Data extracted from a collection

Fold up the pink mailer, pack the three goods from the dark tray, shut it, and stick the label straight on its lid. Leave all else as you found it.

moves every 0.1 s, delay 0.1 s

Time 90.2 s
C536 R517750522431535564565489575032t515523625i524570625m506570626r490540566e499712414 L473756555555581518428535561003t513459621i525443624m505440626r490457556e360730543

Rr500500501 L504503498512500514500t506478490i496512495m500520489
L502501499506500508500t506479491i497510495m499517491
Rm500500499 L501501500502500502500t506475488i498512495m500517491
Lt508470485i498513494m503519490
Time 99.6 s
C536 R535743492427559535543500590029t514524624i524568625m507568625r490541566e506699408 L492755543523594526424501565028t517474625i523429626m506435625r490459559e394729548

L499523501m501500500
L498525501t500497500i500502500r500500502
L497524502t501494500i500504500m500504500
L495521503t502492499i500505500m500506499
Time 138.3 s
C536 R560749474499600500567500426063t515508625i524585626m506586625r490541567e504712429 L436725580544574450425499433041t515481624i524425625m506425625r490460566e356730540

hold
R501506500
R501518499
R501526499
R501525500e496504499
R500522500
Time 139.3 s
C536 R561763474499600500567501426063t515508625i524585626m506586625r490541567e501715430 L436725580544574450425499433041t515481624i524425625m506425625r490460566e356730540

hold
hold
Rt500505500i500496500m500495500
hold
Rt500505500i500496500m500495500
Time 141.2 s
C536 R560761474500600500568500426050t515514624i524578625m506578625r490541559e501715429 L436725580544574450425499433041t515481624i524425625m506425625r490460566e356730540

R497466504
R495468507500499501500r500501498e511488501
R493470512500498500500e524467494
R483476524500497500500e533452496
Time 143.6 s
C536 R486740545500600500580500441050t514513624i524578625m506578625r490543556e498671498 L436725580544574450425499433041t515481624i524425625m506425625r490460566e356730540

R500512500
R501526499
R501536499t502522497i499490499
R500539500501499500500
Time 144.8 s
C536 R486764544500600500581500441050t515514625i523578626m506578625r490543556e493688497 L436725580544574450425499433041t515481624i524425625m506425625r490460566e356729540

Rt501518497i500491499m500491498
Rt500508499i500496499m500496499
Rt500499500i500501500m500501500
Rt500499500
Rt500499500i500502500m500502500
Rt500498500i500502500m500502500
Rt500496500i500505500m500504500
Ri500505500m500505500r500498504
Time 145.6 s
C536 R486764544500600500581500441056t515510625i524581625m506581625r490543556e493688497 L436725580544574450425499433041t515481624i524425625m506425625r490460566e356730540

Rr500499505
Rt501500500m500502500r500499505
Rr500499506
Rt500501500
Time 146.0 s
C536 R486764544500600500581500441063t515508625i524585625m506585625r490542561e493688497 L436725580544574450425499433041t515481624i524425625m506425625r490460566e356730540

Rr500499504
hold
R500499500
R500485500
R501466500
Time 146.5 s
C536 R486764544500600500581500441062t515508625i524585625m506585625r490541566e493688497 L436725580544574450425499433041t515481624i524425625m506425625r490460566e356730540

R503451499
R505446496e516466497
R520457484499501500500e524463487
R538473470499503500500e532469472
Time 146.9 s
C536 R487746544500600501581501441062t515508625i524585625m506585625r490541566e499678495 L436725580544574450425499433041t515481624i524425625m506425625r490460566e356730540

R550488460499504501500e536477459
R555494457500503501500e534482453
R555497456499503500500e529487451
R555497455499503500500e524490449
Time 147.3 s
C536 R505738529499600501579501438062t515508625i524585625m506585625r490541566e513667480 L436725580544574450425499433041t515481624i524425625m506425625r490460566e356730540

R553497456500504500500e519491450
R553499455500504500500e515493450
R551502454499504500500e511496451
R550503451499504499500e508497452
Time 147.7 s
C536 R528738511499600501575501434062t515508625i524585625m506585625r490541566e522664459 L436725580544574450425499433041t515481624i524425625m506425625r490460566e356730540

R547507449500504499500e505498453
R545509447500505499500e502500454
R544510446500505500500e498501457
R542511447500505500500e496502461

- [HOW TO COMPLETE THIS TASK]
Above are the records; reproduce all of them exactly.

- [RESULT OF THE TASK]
Fold up the pink mailer, pack the three goods from the dark tray, shut it, and stick the label straight on its lid. Leave all else as you found it.

moves every 0.1 s, delay 0.1 s

Time 90.2 s
C536 R517750522431535564565489575032t515523625i524570625m506570626r490540566e499712414 L473756555555581518428535561003t513459621i525443624m505440626r490457556e360730543

Rr500500501 L504503498512500514500t506478490i496512495m500520489
L502501499506500508500t506479491i497510495m499517491
Rm500500499 L501501500502500502500t506475488i498512495m500517491
Lt508470485i498513494m503519490
Time 99.6 s
C536 R535743492427559535543500590029t514524624i524568625m507568625r490541566e506699408 L492755543523594526424501565028t517474625i523429626m506435625r490459559e394729548

L499523501m501500500
L498525501t500497500i500502500r500500502
L497524502t501494500i500504500m500504500
L495521503t502492499i500505500m500506499
Time 138.3 s
C536 R560749474499600500567500426063t515508625i524585626m506586625r490541567e504712429 L436725580544574450425499433041t515481624i524425625m506425625r490460566e356730540

hold
R501506500
R501518499
R501526499
R501525500e496504499
R500522500
Time 139.3 s
C536 R561763474499600500567501426063t515508625i524585626m506586625r490541567e501715430 L436725580544574450425499433041t515481624i524425625m506425625r490460566e356730540

hold
hold
Rt500505500i500496500m500495500
hold
Rt500505500i500496500m500495500
Time 141.2 s
C536 R560761474500600500568500426050t515514624i524578625m506578625r490541559e501715429 L436725580544574450425499433041t515481624i524425625m506425625r490460566e356730540

R497466504
R495468507500499501500r500501498e511488501
R493470512500498500500e524467494
R483476524500497500500e533452496
Time 143.6 s
C536 R486740545500600500580500441050t514513624i524578625m506578625r490543556e498671498 L436725580544574450425499433041t515481624i524425625m506425625r490460566e356730540

R500512500
R501526499
R501536499t502522497i499490499
R500539500501499500500
Time 144.8 s
C536 R486764544500600500581500441050t515514625i523578626m506578625r490543556e493688497 L436725580544574450425499433041t515481624i524425625m506425625r490460566e356729540

Rt501518497i500491499m500491498
Rt500508499i500496499m500496499
Rt500499500i500501500m500501500
Rt500499500
Rt500499500i500502500m500502500
Rt500498500i500502500m500502500
Rt500496500i500505500m500504500
Ri500505500m500505500r500498504
Time 145.6 s
C536 R486764544500600500581500441056t515510625i524581625m506581625r490543556e493688497 L436725580544574450425499433041t515481624i524425625m506425625r490460566e356730540

Rr500499505
Rt501500500m500502500r500499505
Rr500499506
Rt500501500
Time 146.0 s
C536 R486764544500600500581500441063t515508625i524585625m506585625r490542561e493688497 L436725580544574450425499433041t515481624i524425625m506425625r490460566e356730540

Rr500499504
hold
R500499500
R500485500
R501466500
Time 146.5 s
C536 R486764544500600500581500441062t515508625i524585625m506585625r490541566e493688497 L436725580544574450425499433041t515481624i524425625m506425625r490460566e356730540

R503451499
R505446496e516466497
R520457484499501500500e524463487
R538473470499503500500e532469472
Time 146.9 s
C536 R487746544500600501581501441062t515508625i524585625m506585625r490541566e499678495 L436725580544574450425499433041t515481624i524425625m506425625r490460566e356730540

R550488460499504501500e536477459
R555494457500503501500e534482453
R555497456499503500500e529487451
R555497455499503500500e524490449
Time 147.3 s
C536 R505738529499600501579501438062t515508625i524585625m506585625r490541566e513667480 L436725580544574450425499433041t515481624i524425625m506425625r490460566e356730540

R553497456500504500500e519491450
R553499455500504500500e515493450
R551502454499504500500e511496451
R550503451499504499500e508497452
Time 147.7 s
C536 R528738511499600501575501434062t515508625i524585625m506585625r490541566e522664459 L436725580544574450425499433041t515481624i524425625m506425625r490460566e356730540

R547507449500504499500e505498453
R545509447500505499500e502500454
R544510446500505500500e498501457
R542511447500505500500e496502461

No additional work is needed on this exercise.